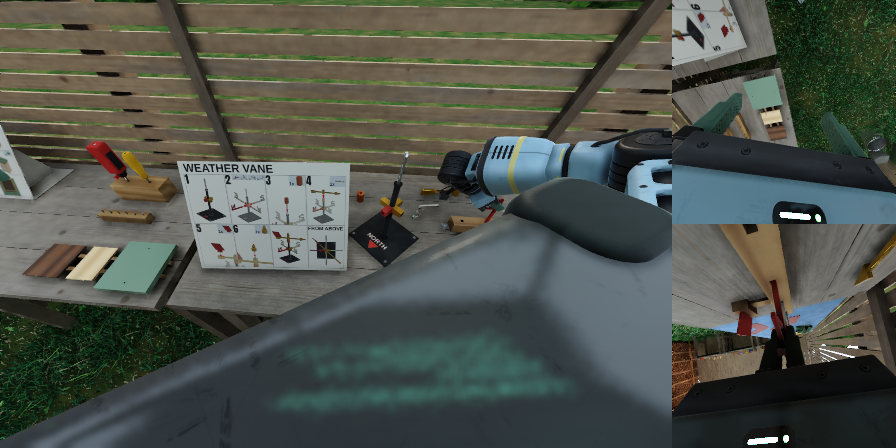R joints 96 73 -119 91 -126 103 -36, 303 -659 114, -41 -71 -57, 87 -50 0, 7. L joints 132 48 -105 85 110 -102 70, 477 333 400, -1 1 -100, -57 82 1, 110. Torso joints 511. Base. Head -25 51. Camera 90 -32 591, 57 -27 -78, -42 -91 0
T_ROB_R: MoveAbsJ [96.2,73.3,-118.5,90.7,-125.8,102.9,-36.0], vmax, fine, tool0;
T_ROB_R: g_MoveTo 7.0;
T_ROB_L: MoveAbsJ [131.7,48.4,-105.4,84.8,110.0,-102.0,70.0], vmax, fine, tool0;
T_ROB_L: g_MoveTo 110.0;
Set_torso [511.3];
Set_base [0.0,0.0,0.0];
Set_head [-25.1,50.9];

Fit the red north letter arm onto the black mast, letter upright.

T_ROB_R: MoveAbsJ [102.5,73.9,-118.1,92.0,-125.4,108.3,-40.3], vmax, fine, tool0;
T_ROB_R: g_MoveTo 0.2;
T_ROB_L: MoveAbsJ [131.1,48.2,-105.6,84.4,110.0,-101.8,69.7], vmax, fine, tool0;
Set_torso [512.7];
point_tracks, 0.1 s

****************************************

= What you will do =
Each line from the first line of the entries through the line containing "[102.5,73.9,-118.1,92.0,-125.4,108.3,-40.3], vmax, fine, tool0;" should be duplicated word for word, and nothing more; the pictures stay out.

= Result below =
R joints 96 73 -119 91 -126 103 -36, 303 -659 114, -41 -71 -57, 87 -50 0, 7. L joints 132 48 -105 85 110 -102 70, 477 333 400, -1 1 -100, -57 82 1, 110. Torso joints 511. Base. Head -25 51. Camera 90 -32 591, 57 -27 -78, -42 -91 0
T_ROB_R: MoveAbsJ [96.2,73.3,-118.5,90.7,-125.8,102.9,-36.0], vmax, fine, tool0;
T_ROB_R: g_MoveTo 7.0;
T_ROB_L: MoveAbsJ [131.7,48.4,-105.4,84.8,110.0,-102.0,70.0], vmax, fine, tool0;
T_ROB_L: g_MoveTo 110.0;
Set_torso [511.3];
Set_base [0.0,0.0,0.0];
Set_head [-25.1,50.9];

Fit the red north letter arm onto the black mast, letter upright.

T_ROB_R: MoveAbsJ [102.5,73.9,-118.1,92.0,-125.4,108.3,-40.3], vmax, fine, tool0;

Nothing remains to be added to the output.